Companies should aim for true impact
Many companies approach sustainability by focusing on risk mitigation, seeking ways to avoid economically, environmentally, or societally questionable activities that could harm their finances or reputation. According to Edmans, this often leads to prioritizing avoiding ESG scandals over genuinely impactful activities.
He believes a company's purpose can affect its ability to create value for its shareholders: “Often people think that ESG will eat into your returns. Purpose and ESG are ways to drive returns, not erode them.”
The British teleoperator Vodafone is a great example of this. The company’s money-transferring service, Mpasa, was a huge success in Kenya, where only a few people have an official bank account. The service not only enhanced the lives of hundreds of thousands of households but also proved to be financially lucrative. According to Edmans, the key is that this new service didn't originate from focusing on avoiding ESG-related harm but from a truly impactful idea.
For Edmans, this is at the core of a company's purpose: the idea is not to share the old pie in a new way between society and shareholders but to grow the size of the pie.
“If purpose is just about splitting the pie differently, then it's good for the society but bad for investors. It's about growing the pie through innovation, excellence, boldness, and coming up with some crazy ideas,” he encourages.
Purpose can lead to new business and improved processes
Edmans argues that a company's true purpose can be found in what the company does and is good at.
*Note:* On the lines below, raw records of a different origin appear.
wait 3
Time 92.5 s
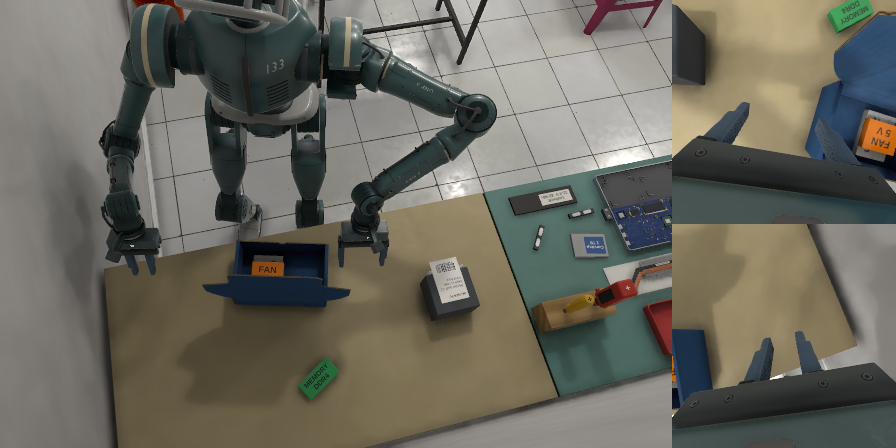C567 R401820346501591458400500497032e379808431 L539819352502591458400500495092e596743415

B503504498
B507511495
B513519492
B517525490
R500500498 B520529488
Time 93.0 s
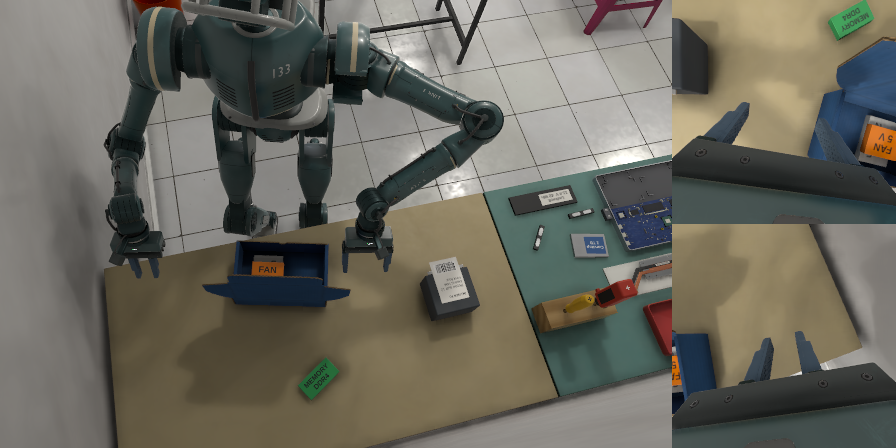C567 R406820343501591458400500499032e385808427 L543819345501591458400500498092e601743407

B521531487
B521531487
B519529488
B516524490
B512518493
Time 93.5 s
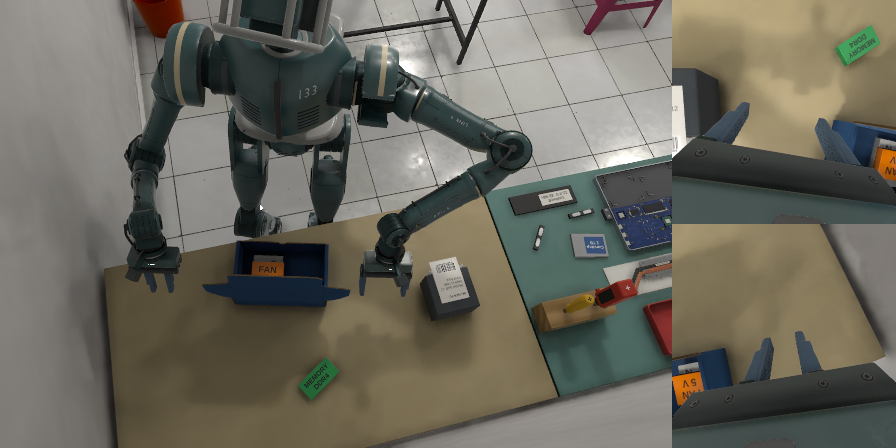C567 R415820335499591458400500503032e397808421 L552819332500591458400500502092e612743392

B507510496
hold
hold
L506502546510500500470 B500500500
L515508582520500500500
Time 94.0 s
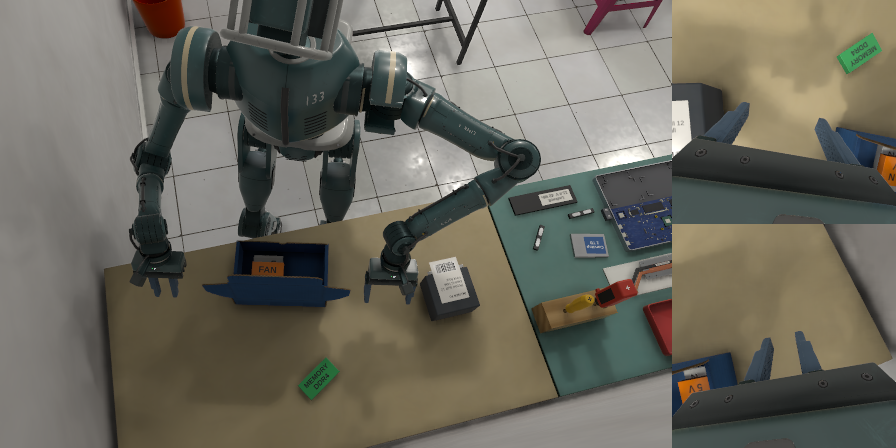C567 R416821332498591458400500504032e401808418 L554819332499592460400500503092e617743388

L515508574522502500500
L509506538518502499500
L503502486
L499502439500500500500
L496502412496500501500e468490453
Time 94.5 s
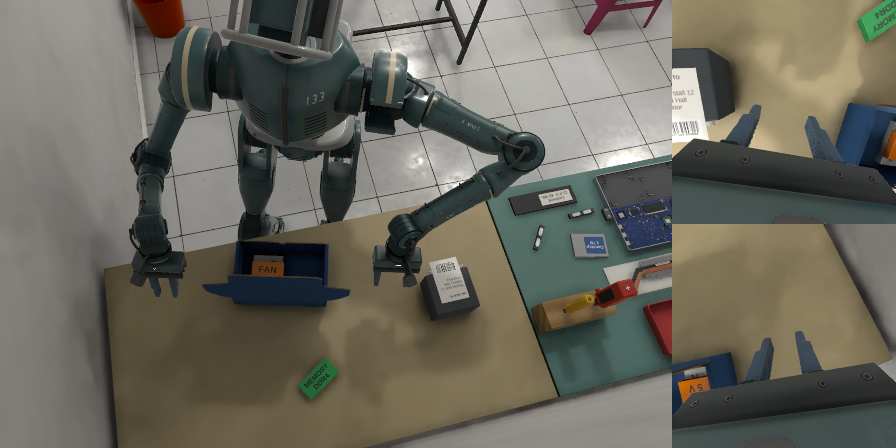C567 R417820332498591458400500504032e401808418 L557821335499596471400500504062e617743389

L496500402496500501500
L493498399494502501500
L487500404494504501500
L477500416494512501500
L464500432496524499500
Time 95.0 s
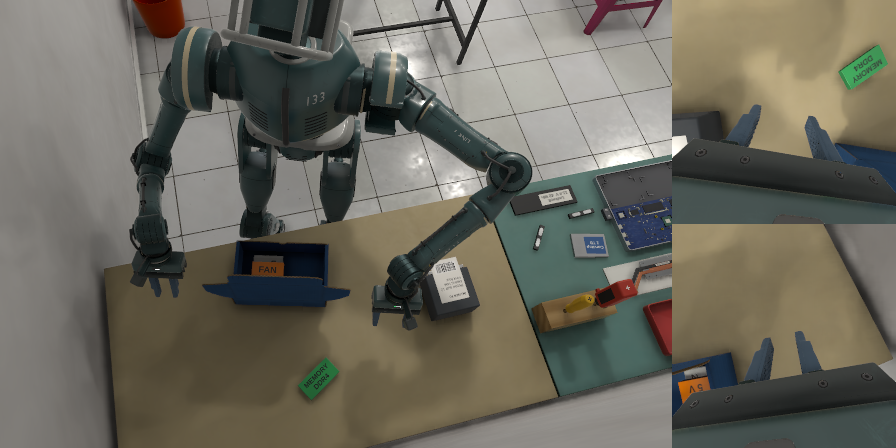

While charity is also important, the greatest impact stems from the company's productive activities, innovation, and job creation.
“Ask yourself: what are the resources and the expertise my company has, and how can we use these to serve society if we think a little bit more creatively?” he encourages.
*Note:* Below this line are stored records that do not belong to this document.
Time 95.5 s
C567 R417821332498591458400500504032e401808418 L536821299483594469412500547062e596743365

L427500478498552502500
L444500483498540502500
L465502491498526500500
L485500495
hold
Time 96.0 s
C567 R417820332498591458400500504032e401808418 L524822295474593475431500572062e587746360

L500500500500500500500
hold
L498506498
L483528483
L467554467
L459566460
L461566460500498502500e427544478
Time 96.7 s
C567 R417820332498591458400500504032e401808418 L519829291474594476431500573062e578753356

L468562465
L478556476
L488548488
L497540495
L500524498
Finding the purpose in business is often financially profitable, as Edmans has discovered in his research. It can lead to developing new services and finding new clientele, as was the case with Vodafone, but it can also mean improving existing processes.
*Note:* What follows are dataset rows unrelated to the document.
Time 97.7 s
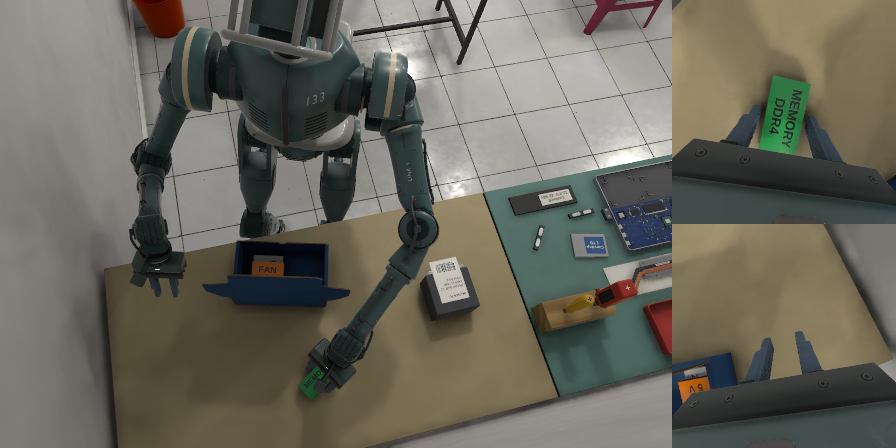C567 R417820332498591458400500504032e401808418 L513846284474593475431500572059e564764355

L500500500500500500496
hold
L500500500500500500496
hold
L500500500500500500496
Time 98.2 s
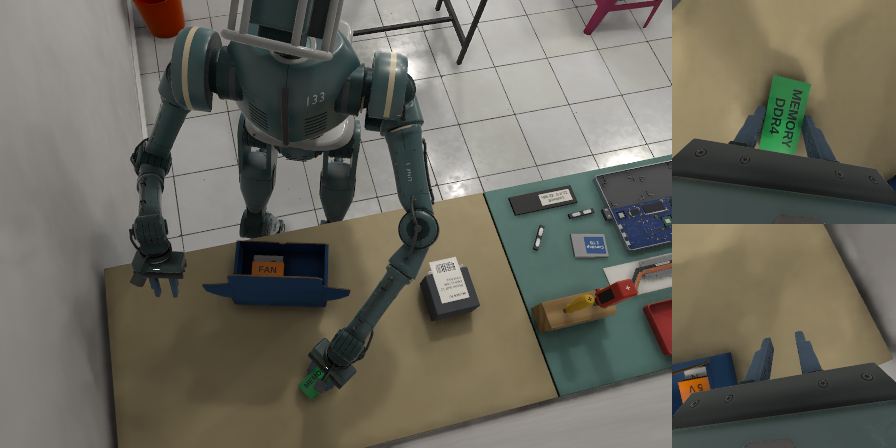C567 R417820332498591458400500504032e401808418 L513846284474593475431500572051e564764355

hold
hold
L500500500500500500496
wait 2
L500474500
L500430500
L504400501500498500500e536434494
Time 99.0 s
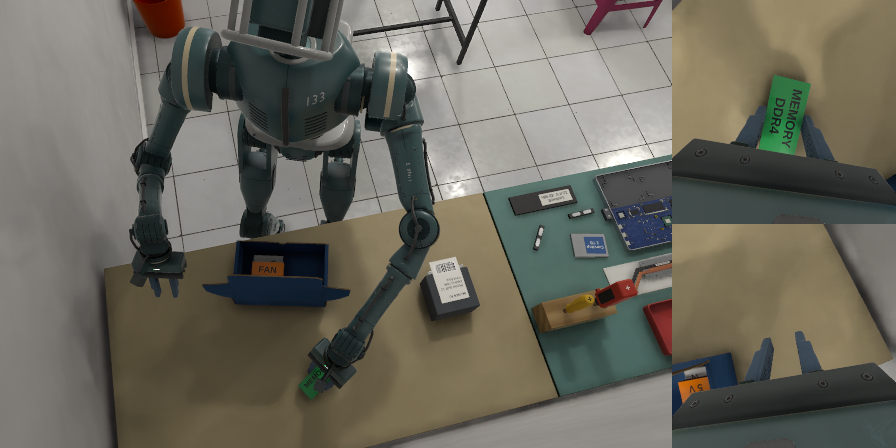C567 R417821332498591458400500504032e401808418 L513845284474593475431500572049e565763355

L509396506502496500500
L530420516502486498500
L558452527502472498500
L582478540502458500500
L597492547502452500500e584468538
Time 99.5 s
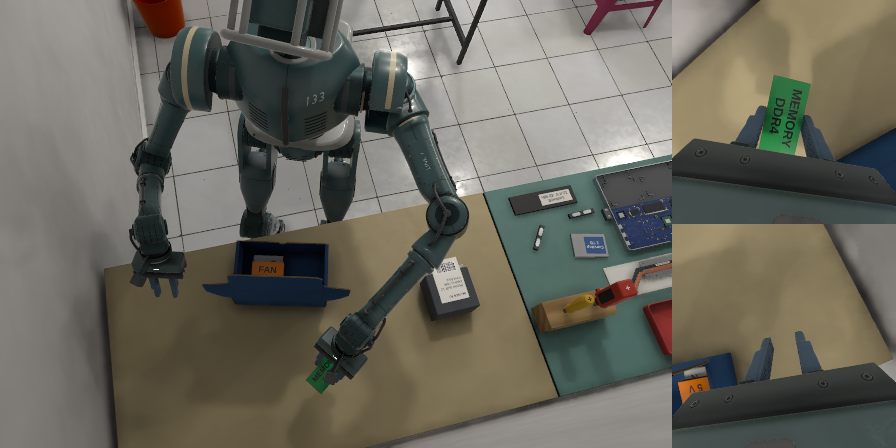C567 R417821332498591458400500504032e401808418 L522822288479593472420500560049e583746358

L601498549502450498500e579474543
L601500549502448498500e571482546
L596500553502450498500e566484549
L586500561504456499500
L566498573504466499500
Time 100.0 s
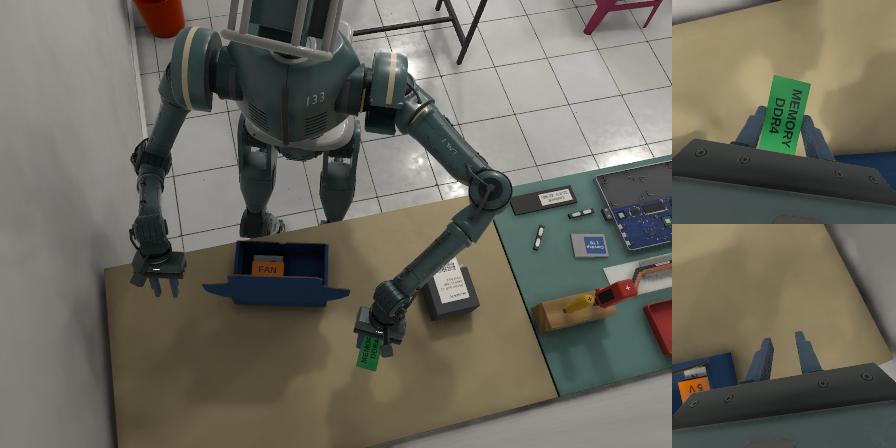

Hence, investors should pay attention to a company's purpose. Edmans, however, cautions that purpose can't be assessed using traditional ESG metrics or the opportunities for value creation found in lofty purpose statements.
“Measures like water usage or carbon emissions or employee injuries are not unimportant, but do they really capture the act of value creation? Growing the pie? Not necessarily.”
Investors can help grow the pie
Edmans says that Evli Emerging Frontier Fund and its analysts Burton Flynn and Ivan Nechunaev are shining examples of investors' role in advancing a company's purpose and reaping the benefits.
“As Burton and Ivan have shown, investors can guide companies to grow the pie.”
With an annual average return of 11.5%*, the fund has steadily outperformed its competitors by investing in high-quality companies from rapidly growing developing markets and actively participating in their development.
“It's very important to stick to a winning strategy, we believe, but we also think it's super important to adapt and to use new evidence to enhance the process, like how ESG can actually add value,” explains Flynn and refers to a study by Professor Edmans that showed how employee satisfaction correlates with positive stock price growth.
Discovering high-quality, rapidly growing but cheap companies requires a meticulous strategy and a lot of footwork. Flynn and Nechunaev have had over 3,000 meetings in 34 countries over the years.
These meetings have resulted in numerous stories – like the time when Flynn and Nechunaev woke up the finance minister of Pakistan from his daily nap – collected in the analysts’ blog. However, these encounters have also offered the duo invaluable insights into sustainability and growth potential that would have gone uncovered by reading yearly reports and financial statements alone.
The same level of effort continues after the initial investment decision. Flynn and Nechunaev have provided over 150 recommendations to their portfolio companies, spanning from enhancing investor relations to offering practical assistance, such as crafting more appealing investor presentations.
The data reveals the rationale for active involvement:
“The companies willing to engage with us were three times more likely to have their stock price double in 12 months after the engagement than those that have not engaged.”
Professor Edmans and Emerging Frontier Fund analysts Flynn and Nechunaev spoke at Evli's Grow the Pie – How Great Companies Deliver Both Purpose and Profit seminar in Helsinki in October.
* Historical returns are no guarantee of future returns.